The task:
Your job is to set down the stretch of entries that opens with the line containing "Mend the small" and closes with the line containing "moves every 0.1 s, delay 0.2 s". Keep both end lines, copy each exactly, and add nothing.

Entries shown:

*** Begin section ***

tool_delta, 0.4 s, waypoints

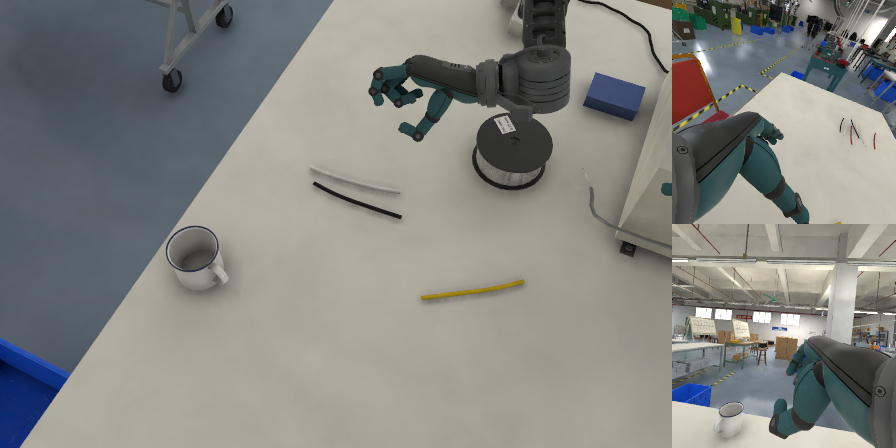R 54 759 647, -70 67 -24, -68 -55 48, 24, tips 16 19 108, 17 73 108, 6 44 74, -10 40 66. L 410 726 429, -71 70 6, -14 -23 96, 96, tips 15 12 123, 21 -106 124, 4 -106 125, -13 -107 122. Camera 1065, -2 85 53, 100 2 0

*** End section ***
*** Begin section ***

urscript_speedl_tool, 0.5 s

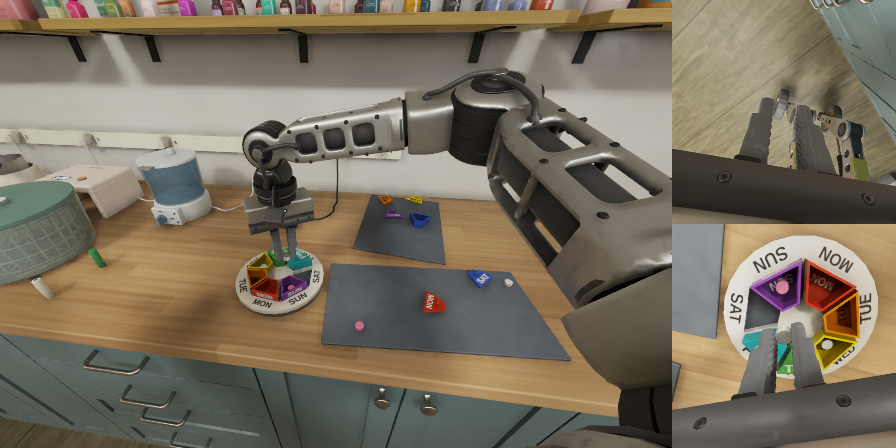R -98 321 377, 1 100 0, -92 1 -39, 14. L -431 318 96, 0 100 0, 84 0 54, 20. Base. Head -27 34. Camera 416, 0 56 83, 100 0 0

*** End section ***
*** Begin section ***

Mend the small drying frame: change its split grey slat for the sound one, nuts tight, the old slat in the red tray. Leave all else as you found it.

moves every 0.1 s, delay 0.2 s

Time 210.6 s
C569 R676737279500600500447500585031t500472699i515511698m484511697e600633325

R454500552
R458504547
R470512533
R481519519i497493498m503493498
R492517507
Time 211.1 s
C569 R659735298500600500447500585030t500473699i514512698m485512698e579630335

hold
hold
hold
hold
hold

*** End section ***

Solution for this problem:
Mend the small drying frame: change its split grey slat for the sound one, nuts tight, the old slat in the red tray. Leave all else as you found it.

moves every 0.1 s, delay 0.2 s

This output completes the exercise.